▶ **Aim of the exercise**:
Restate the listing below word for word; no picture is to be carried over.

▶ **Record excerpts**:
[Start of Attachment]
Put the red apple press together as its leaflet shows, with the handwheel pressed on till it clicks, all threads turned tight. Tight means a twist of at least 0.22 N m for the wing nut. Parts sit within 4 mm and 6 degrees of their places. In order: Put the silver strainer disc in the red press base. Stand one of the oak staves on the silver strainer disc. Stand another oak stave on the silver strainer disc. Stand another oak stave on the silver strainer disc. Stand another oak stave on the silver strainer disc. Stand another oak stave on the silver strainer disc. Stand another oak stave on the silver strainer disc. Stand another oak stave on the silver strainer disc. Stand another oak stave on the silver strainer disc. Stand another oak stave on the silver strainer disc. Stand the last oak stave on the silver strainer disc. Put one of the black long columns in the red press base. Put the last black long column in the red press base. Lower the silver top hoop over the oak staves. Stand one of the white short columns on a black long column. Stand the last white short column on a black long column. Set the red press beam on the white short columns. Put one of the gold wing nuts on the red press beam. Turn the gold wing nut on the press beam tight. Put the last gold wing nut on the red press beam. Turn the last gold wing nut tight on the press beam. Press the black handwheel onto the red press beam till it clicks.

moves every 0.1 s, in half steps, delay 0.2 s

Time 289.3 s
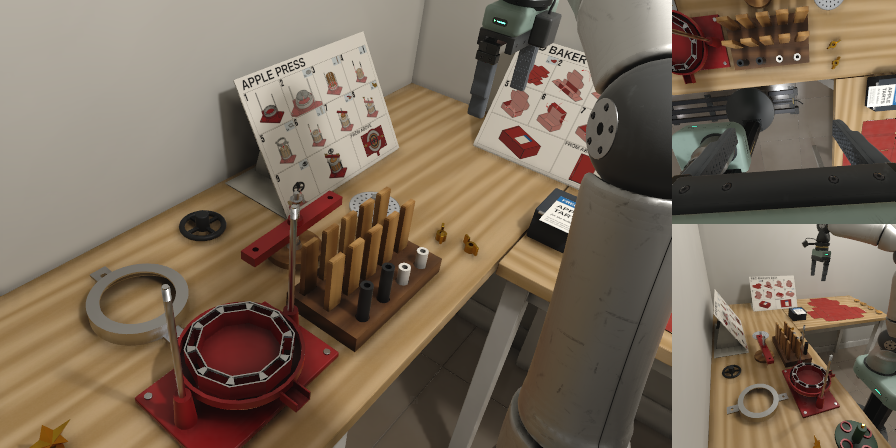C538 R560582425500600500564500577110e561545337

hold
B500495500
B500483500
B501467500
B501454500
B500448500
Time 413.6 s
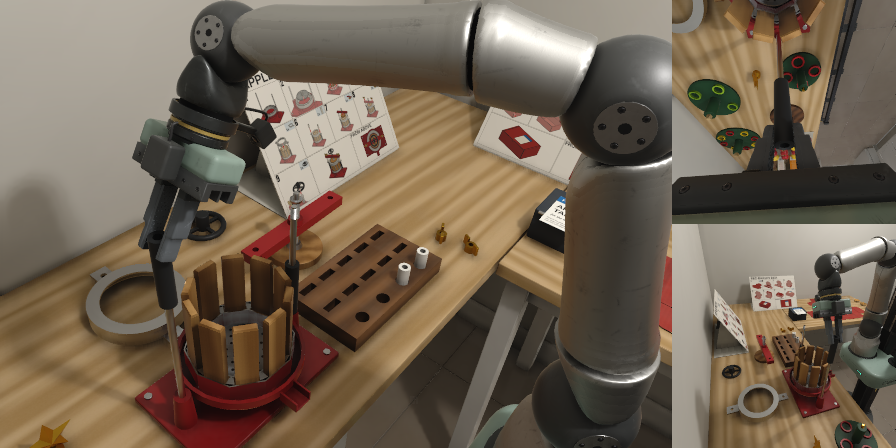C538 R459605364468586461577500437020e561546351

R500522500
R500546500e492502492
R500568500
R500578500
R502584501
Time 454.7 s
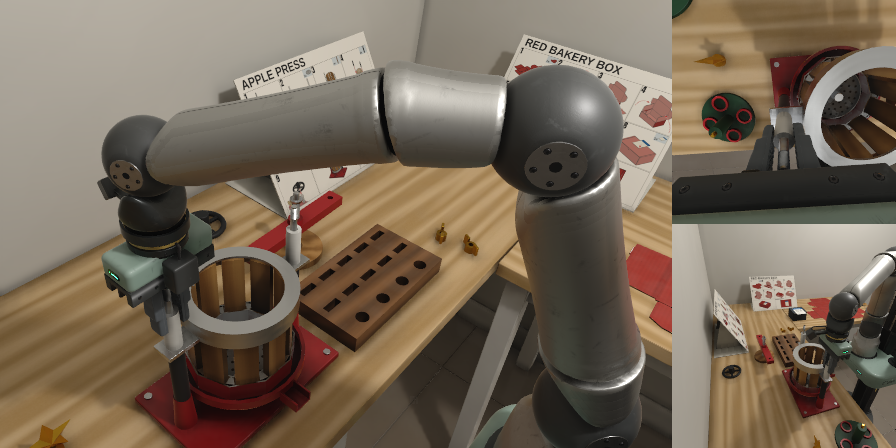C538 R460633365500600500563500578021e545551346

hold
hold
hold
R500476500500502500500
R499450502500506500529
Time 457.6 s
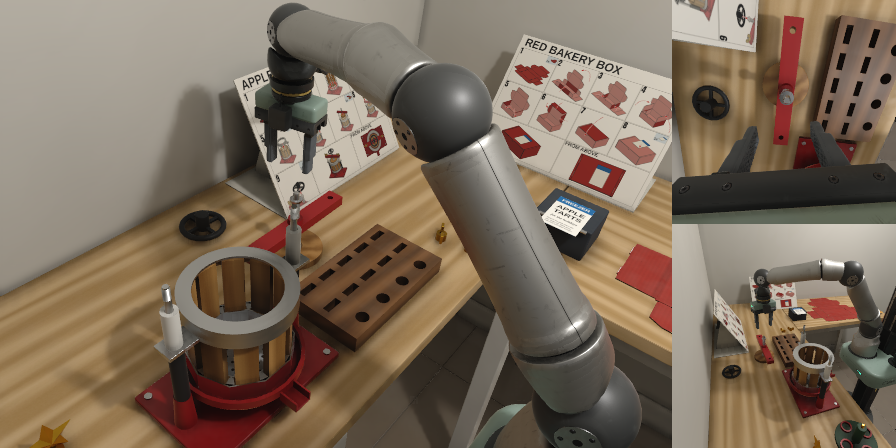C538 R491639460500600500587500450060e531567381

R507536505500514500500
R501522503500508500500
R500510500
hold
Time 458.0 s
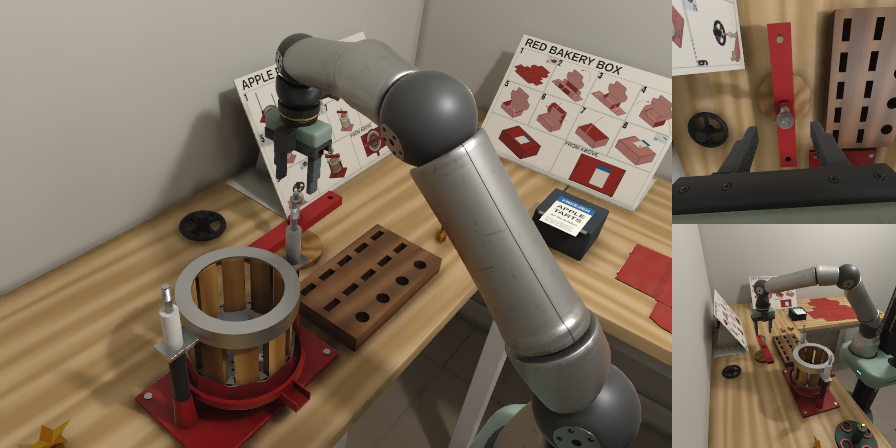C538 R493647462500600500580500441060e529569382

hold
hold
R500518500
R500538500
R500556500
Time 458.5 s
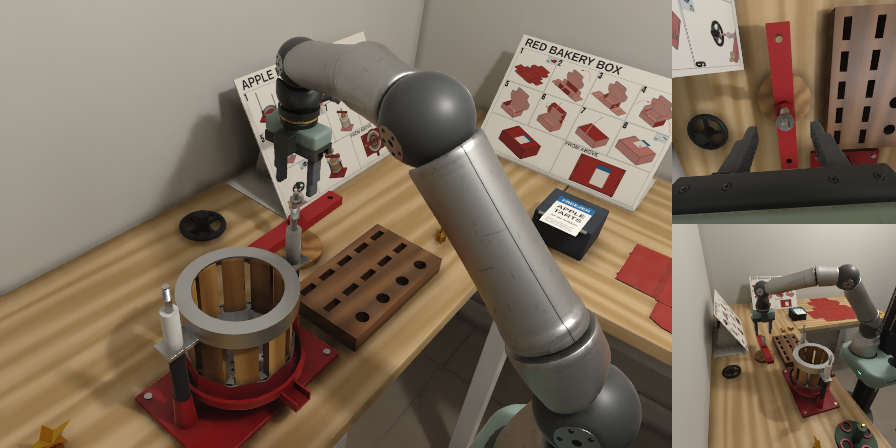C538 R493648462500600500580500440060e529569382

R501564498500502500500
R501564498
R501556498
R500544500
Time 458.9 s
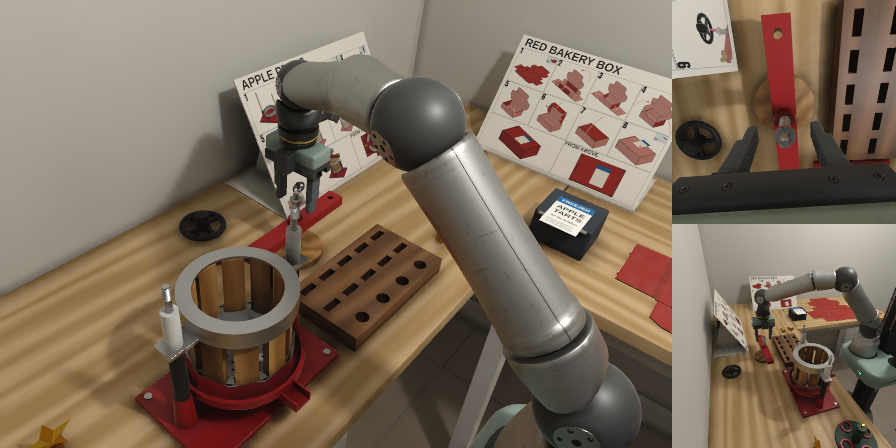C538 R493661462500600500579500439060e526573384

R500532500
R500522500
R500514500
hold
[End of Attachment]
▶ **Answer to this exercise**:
Put the red apple press together as its leaflet shows, with the handwheel pressed on till it clicks, all threads turned tight. Tight means a twist of at least 0.22 N m for the wing nut. Parts sit within 4 mm and 6 degrees of their places. In order: Put the silver strainer disc in the red press base. Stand one of the oak staves on the silver strainer disc. Stand another oak stave on the silver strainer disc. Stand another oak stave on the silver strainer disc. Stand another oak stave on the silver strainer disc. Stand another oak stave on the silver strainer disc. Stand another oak stave on the silver strainer disc. Stand another oak stave on the silver strainer disc. Stand another oak stave on the silver strainer disc. Stand another oak stave on the silver strainer disc. Stand the last oak stave on the silver strainer disc. Put one of the black long columns in the red press base. Put the last black long column in the red press base. Lower the silver top hoop over the oak staves. Stand one of the white short columns on a black long column. Stand the last white short column on a black long column. Set the red press beam on the white short columns. Put one of the gold wing nuts on the red press beam. Turn the gold wing nut on the press beam tight. Put the last gold wing nut on the red press beam. Turn the last gold wing nut tight on the press beam. Press the black handwheel onto the red press beam till it clicks.

moves every 0.1 s, in half steps, delay 0.2 s

Time 289.3 s
C538 R560582425500600500564500577110e561545337

hold
B500495500
B500483500
B501467500
B501454500
B500448500
Time 413.6 s
C538 R459605364468586461577500437020e561546351

R500522500
R500546500e492502492
R500568500
R500578500
R502584501
Time 454.7 s
C538 R460633365500600500563500578021e545551346

hold
hold
hold
R500476500500502500500
R499450502500506500529
Time 457.6 s
C538 R491639460500600500587500450060e531567381

R507536505500514500500
R501522503500508500500
R500510500
hold
Time 458.0 s
C538 R493647462500600500580500441060e529569382

hold
hold
R500518500
R500538500
R500556500
Time 458.5 s
C538 R493648462500600500580500440060e529569382

R501564498500502500500
R501564498
R501556498
R500544500
Time 458.9 s
C538 R493661462500600500579500439060e526573384

R500532500
R500522500
R500514500
hold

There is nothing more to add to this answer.